DELETE FROM tiger_data.custom_zip_lookup_base_custom
WHERE zip IN(SELECT zip FROM tiger.zip_lookup_base WHERE tableoid::regclass::text != 'tiger_data.custom_zip_lookup_base_custom');

and then retest. Hopefully that should get rid of all the ones that are unlikely.

comment:8 by turova, 3 years ago

@robe, that did get rid of ~580 rows, but the top 4 results are still the 4 variations of correct/incorrect city and zip.

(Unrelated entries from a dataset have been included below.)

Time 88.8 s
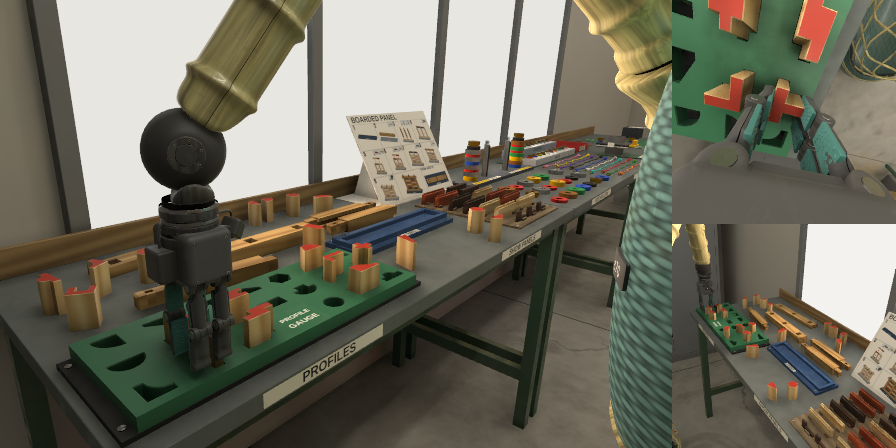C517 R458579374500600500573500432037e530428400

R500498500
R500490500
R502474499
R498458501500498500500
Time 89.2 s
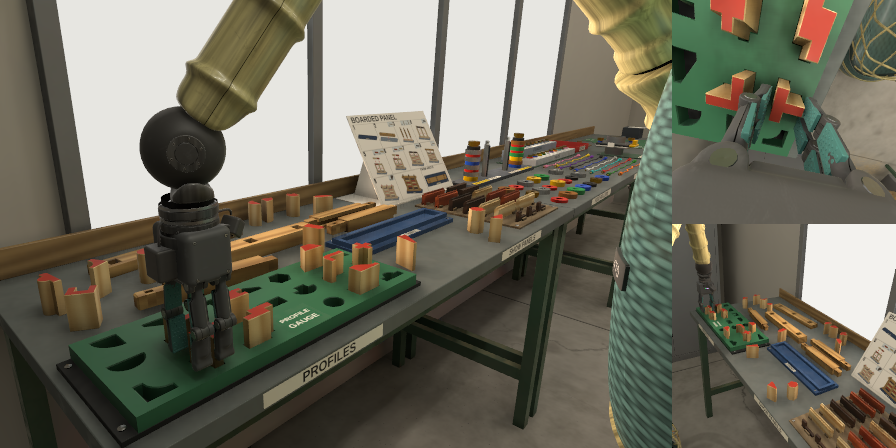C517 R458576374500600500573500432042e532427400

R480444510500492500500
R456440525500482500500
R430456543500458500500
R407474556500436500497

comment:9 by robe, 3 years ago

hmm which one are you testing with? After I ran the delete and tried this:

 SELECT ST_X(ST_SnapToGrid(g.geomout, 0.00001)) As longitude, ST_Y(ST_SnapToGrid(g.geomout, 0.00001)) As latitude,addy FROM geocode('1 Main St, Hanover, MA',1) as g;

outputs

-70.84508000000001	42.117270000000005	(1,,Main,St,,,Hanover,MA,02339,t,,)
 SELECT ST_X(ST_SnapToGrid(g.geomout, 0.00001)) As longitude, ST_Y(ST_SnapToGrid(g.geomout, 0.00001)) As latitude,addy FROM geocode('1 Main St, Hanover, MA 02339',1) as g;

outputs:

-70.84508000000001	42.117270000000005	(1,,Main,St,,,Hanover,MA,02339,t,,)

comment:10 by robe, 3 years ago

Try replacing your geocode_address with this one - make sure to prefix with tiger.

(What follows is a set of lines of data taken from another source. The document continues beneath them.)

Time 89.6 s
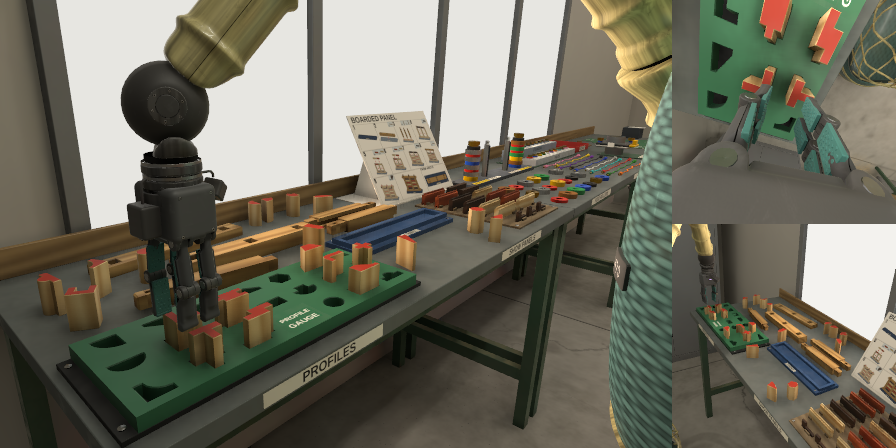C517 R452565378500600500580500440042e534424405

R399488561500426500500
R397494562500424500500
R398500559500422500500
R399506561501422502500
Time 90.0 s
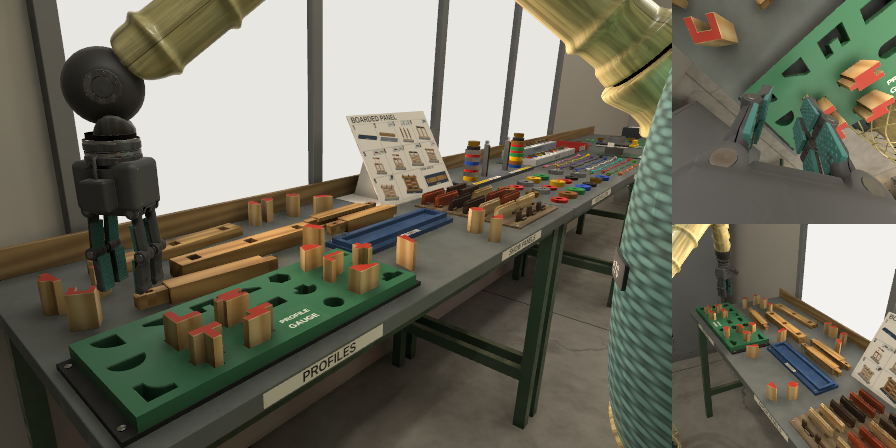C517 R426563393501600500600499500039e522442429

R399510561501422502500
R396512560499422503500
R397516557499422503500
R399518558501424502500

[ba2f659c001142687caf05a3999501ecd37e307a/git]

With the above patch, my results for:

SELECT rating, ST_X(g.geomout), ST_Y(g.geomout), addy from geocode('1 Main st, Hanover, MA', 100) as g;

Look like:

3	-70.84508298309264	42.11726584896208	(1,,Main,St,,,Hanover,MA,02339,t,,)
9	-70.84437177401415	42.15834177639816	(1,,Main,St,,,Norwell,MA,02061,t,,)
10	-72.23530265382281	42.260596267836945	(1,E,Main,St,,,Ware,MA,01082,t,,)
11	-72.79730604439531	42.43541221562752	(1,S,Main,St,,,Goshen,MA,01096,t,,)
12	-72.87424511880401	42.500985260983285	(1,E,Main,St,,,Plainfield,MA,01070,t,,)
14	-72.40080978104714	42.276919680561925	(1,S,Main,St,,,Belchertown,MA,01007,t,,)
14	-72.65981893720061	42.328655966035754	(1,S,Main,St,,,Northampton,MA,01062,t,,)
14	-72.40355779373047	42.27997542236744	(1,N,Main,St,,,Belchertown,MA,01007,t,,)
14	-72.3321618003692	42.18801537873117	(1,S,Main,St,,,"Palmer Town",MA,01079,t,,)
15	-72.59183570986102	42.214047537431945	(1,S,Main,St,,,"South Hadley",MA,01075,t,,)
15	-72.73052592739397	42.39331433997838	(1,N,Main,St,,,Williamsburg,MA,01096,t,,)
15	-72.59865296286365	42.215393856763214	(1,N,Main,St,,,"South Hadley",MA,01075,t,,)
21	-70.75985323124343	42.16990860652304	(,,Main,St,,,Scituate,MA,02061,t,,)

comment:11 by pramsey, 3 years ago

Milestone: PostGIS 3.1.1PostGIS 3.1.2

comment:12 by Regina Obe <lr@…>, 3 years ago

Resolution: fixed
Status: newclosed

In 3b6b318/git:

Better answers when no zip is provided. Closes #4826 for PostGIS 3.1.2

Note: See TracTickets for help on using tickets.